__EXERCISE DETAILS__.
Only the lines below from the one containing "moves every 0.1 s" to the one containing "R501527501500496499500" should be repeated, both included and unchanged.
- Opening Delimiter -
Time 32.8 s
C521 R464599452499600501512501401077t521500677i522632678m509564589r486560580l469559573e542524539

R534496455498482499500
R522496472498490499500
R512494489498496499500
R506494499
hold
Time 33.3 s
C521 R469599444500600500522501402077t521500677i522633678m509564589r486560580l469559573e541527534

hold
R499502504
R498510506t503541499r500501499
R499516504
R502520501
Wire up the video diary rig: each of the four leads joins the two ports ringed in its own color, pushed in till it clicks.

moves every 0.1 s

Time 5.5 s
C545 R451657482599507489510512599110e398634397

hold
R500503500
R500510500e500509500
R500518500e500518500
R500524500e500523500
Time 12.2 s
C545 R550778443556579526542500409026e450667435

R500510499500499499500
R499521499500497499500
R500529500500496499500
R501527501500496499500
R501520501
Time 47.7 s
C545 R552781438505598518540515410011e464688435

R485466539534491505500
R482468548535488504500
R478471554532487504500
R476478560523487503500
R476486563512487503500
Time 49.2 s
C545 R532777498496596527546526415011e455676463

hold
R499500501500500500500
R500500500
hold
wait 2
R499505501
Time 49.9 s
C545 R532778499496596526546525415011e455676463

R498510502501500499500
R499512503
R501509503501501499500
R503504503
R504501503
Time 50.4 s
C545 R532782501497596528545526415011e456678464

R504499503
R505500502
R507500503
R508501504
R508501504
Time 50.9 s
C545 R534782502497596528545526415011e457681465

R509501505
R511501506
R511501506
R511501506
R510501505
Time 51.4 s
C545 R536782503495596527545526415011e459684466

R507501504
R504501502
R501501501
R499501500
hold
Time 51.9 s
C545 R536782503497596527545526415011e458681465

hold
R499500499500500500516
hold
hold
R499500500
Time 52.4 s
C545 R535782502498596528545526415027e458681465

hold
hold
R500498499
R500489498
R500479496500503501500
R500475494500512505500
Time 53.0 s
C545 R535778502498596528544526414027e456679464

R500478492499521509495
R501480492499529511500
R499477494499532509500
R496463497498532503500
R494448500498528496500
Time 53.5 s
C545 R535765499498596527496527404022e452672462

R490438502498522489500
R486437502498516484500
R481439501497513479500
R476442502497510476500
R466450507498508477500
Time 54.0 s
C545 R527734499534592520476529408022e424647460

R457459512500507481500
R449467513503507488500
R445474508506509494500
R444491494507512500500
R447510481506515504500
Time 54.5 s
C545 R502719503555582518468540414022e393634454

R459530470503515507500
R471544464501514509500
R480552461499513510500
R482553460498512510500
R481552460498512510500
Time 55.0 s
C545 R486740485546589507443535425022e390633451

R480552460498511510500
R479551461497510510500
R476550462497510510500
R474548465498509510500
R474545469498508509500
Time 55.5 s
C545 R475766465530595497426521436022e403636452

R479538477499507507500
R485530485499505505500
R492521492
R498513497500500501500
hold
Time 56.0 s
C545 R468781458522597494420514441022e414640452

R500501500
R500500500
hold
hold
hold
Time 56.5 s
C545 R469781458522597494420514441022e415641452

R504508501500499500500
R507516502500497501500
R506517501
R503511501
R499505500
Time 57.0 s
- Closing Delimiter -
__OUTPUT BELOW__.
moves every 0.1 s

Time 5.5 s
C545 R451657482599507489510512599110e398634397

hold
R500503500
R500510500e500509500
R500518500e500518500
R500524500e500523500
Time 12.2 s
C545 R550778443556579526542500409026e450667435

R500510499500499499500
R499521499500497499500
R500529500500496499500
R501527501500496499500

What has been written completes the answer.